12/9/2012 10:17:39 PM

Hamas's Gaza jubilation proves Israel is at risk: Netanyahu


Reuters/Reuters - Israel's Prime Minister Benjamin Netanyahu sits after delivering a statement in Jerusalem November 21, 2012. REUTERS/Baz Ratner

JERUSALEM (Reuters) - Hamas's vow to vanquish Israel after claiming "victory" in last month's Gaza conflict vindicates Israel's reluctance to relinquish more land to the Palestinians, Prime MinisterBenjamin Netanyahu said on Sunday.

Khaled Meshaal, the leader of the Islamist Hamas movement, made a defiant speech before thousands of supporters in the Gaza Strip on Saturday, promising to take "inch-by-inch" all of modern-day Israel, which he said he would never recognize.

"Over the last day, we have again been exposed to the true face of our enemies. They have no intention of compromising with us. They want to destroy our country," Netanyahu told his weekly cabinet meeting.

The Israeli leader has faced fierce foreign criticism this week for announcing a wave of Jewish settlement building in the occupied West Bank and East Jerusalem following a de-facto recognition by the U.N. General Assembly of a Palestinian state.

But Netanyahu said Israel would never withdraw unilaterally from the West Bank as it had done from Gaza in 2005, arguing that this would risk creating another territory from which Palestinians could launch rockets at Israeli cities.

"I am always aghast at the delusions of others who are prepared to pursue this process and call it peace," he said.

"We want a true peace with our neighbors, but we will not close our eyes nor bury our heads in the sand," he said, adding that this required Israel to "stand up to international pressure".
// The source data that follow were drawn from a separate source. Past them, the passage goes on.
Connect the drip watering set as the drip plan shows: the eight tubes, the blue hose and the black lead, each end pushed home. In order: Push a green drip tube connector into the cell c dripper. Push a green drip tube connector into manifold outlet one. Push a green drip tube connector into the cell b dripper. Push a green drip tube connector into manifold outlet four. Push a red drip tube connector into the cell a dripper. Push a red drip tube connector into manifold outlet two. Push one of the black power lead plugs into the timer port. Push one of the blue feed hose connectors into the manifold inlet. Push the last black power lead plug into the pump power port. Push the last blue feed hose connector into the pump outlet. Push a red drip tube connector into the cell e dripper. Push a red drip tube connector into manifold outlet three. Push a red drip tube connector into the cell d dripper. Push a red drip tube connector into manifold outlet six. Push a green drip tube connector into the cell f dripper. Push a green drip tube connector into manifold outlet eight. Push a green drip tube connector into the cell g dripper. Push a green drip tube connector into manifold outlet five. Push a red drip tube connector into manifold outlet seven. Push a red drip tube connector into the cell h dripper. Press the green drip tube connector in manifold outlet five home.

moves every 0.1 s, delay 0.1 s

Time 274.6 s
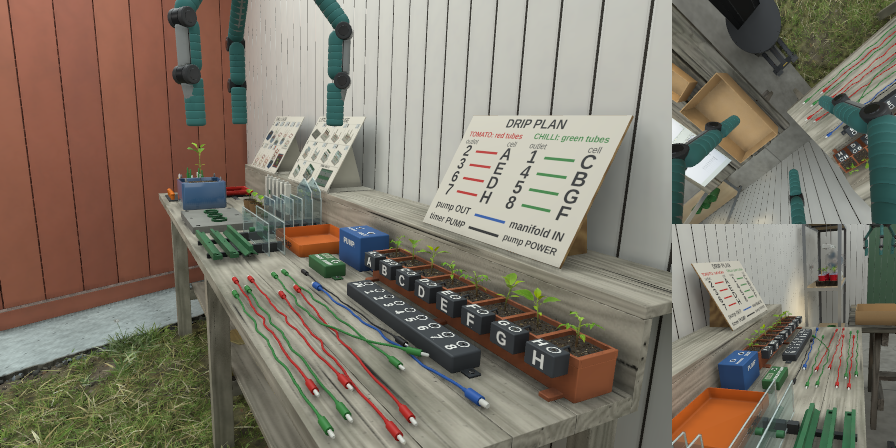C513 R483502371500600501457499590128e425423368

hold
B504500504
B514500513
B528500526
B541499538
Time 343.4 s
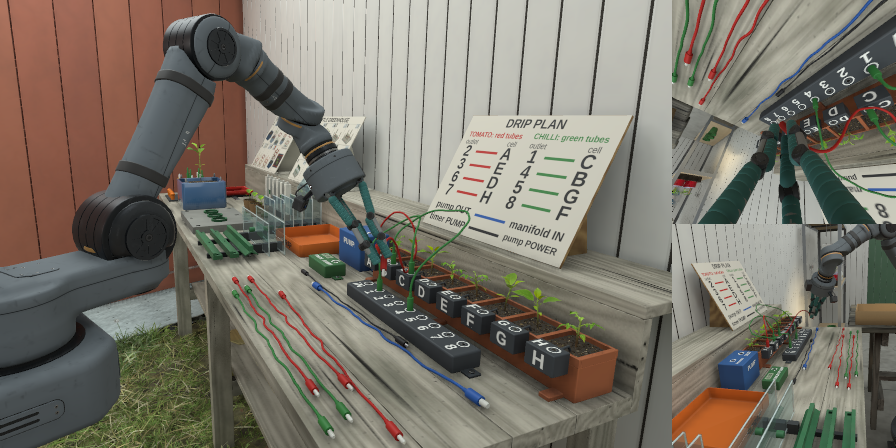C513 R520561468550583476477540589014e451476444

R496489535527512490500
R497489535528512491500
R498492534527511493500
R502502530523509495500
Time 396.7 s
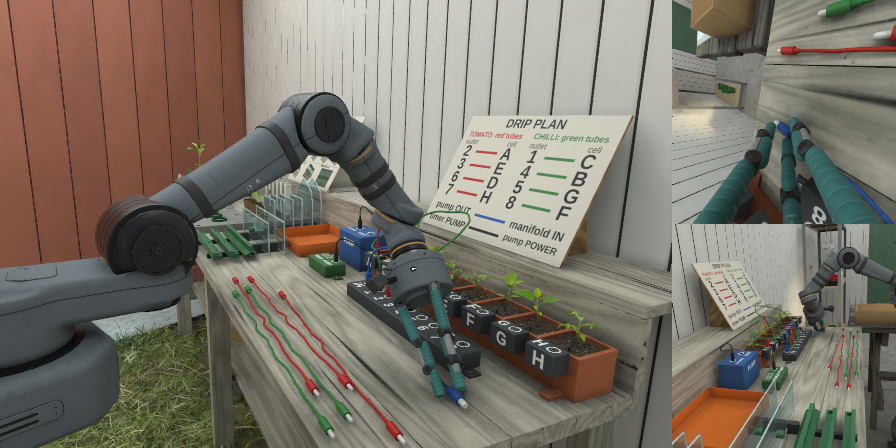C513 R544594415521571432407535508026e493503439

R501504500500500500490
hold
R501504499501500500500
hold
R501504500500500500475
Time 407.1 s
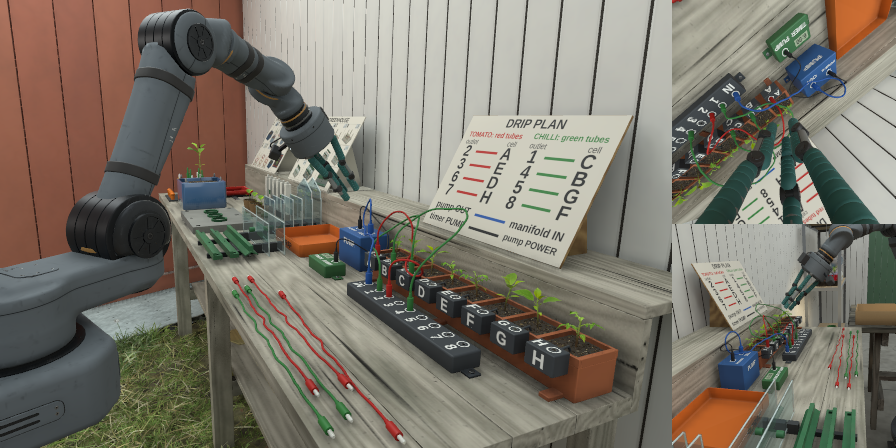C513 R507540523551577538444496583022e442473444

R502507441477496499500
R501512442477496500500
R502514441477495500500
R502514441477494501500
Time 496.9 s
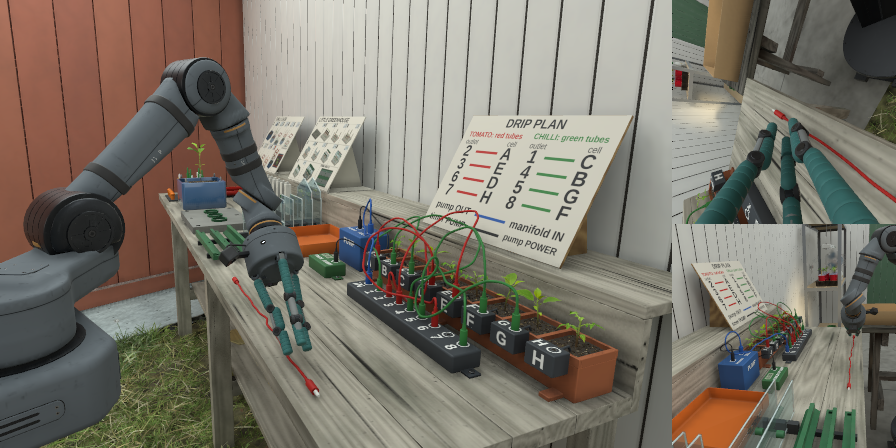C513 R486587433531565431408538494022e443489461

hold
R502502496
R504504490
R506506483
Although Hamas refuses to recognize Israel or renounce violence, the Western-backed Palestinian President Mahmoud Abbas has said he is ready to make peace on the basis of the lines that existed before the 1967 war, when Israel seized the West Bank, East Jerusalem and the Gaza Strip.

ABBAS UNITY

Direct talks broke down in 2010 over the issue of settlement building and Abbas, who holds sway in the West Bank, has since called for reconciliation with Hamas, which ousted his own forces from Gaza in a 2007 civil war.

Hamas's 1988 founding charter calls for the destruction of Israel and for recovering all mandate Palestine, although Hamas leaders have said in recent years the movement could live peacefully alongside Israel if it wins a state on all land occupied in 1967. Various Hamas officials have at times indicated a willingness to negotiate a ceasefire, possibly decades long, with Israel.

"What is interesting is that Abu Mazen (Abbas), of all people, did not condemn the (Hamas) words calling for Israel's destruction, just as previously he did not condemn the rockets fired at Israel (from Gaza)," Netanyahu said.

"And to my regret he is working for unity with this same Hamas, which is supported by Iran."

Hamas is celebrating the 25th anniversary of its foundation this week, turning the event into a "victory" party following its eight-day conflict with Israel last month in which some 170 Palestinians and six Israelis, mostly civilians, were killed.

Israel not only killed the group's military mastermind during the fighting, but also says it destroyed long-range Gazan rocket arsenals and secured a ceasefire that put an end to indiscriminate attacks from the coastal enclave.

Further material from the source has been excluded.